Şarkışla'ya düşürmesin
Allah sevdiği kulunu
Gemerek'te çevirmişler
Deniz Gezmiş'in yolunu
Yaşa Türk ordusu yaşa
Ben de şaştım böyles'işe
Ordu madalya göndermiş
Yusuf'u vuran çavuşa
Yurdun düzeni bozuldu
Yolumuz uğradı kışa
Tarihlere kayıt olsun
Nihat Erim geçti başa
Huzursuzum ki şu sıra
Sanki sarhoş yaşıyorum
Daha yüklenmen üstüme
Eskiyi zor taşıyorum.
Deniz'lerin yakalandığı günlerde anamdan gelen bir mektupla aldım bu şiiri. Birkaç kopyasını çıkardım. Avaz verdim. Yani ona bir müzik yaptım. Saz eşliğinde türkü olarak söylemeye başladım.
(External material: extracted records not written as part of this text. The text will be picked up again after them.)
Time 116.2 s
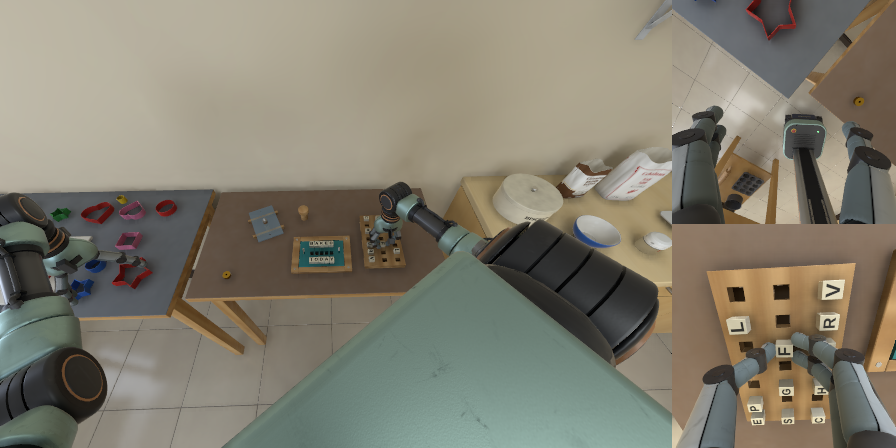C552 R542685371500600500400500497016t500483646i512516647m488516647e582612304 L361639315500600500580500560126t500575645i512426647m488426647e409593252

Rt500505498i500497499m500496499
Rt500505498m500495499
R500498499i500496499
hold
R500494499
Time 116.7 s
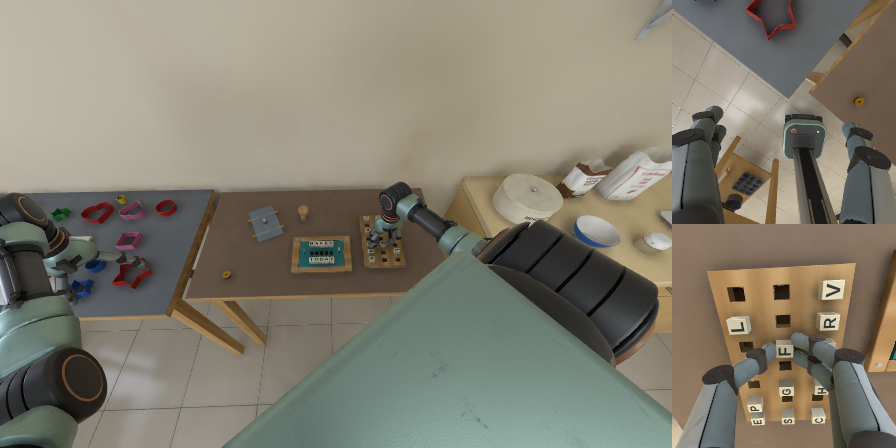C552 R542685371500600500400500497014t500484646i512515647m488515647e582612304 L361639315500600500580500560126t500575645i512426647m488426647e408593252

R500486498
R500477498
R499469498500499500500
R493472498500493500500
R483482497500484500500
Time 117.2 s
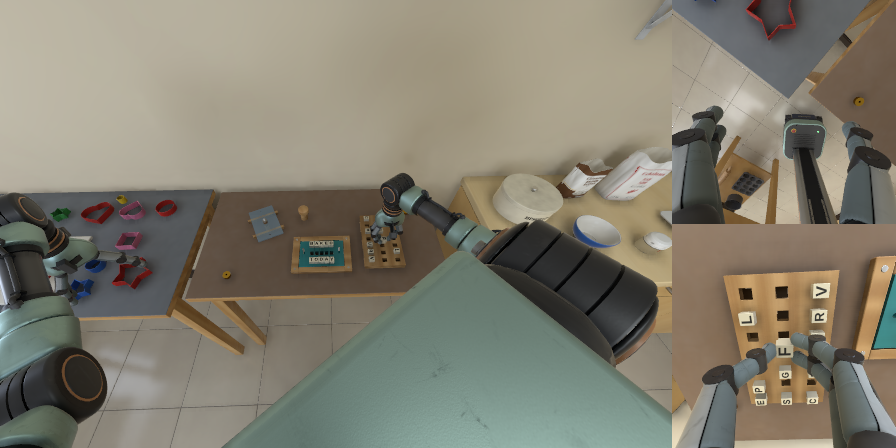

Bugün halkın bildiği türkünün avazı bizim özgün avazımız değildi. Şarkışla'da söylenen bir başka türkünün "Celal Oğlan Türküsü"nün avazıdır.
Bu şiirle halk türkülerinin oluşum süreçleri üstüne bazı deneyler edindik. Halkın ağzında sözcüklerin az çok değiştirildiğini hatta bazı dörtlüklerin tümden unutulduğunu ya da şiirden çıkartıldığını gördük. Örneğin Zülfü Livaneli'nin söyleyişinde yukarıdaki son iki dörtlük yoktu.
"Deniz Gezmiş Ağıdı"nı herkes biliyor. Oysa anamın daha ne güzel şiirleri vardı. Kitapta bu şiirlerle birlikte "halk kültürünün kalbi" olan Şarkışla yöresi üstüne antropolojik bir inceleme de bulacaksınız.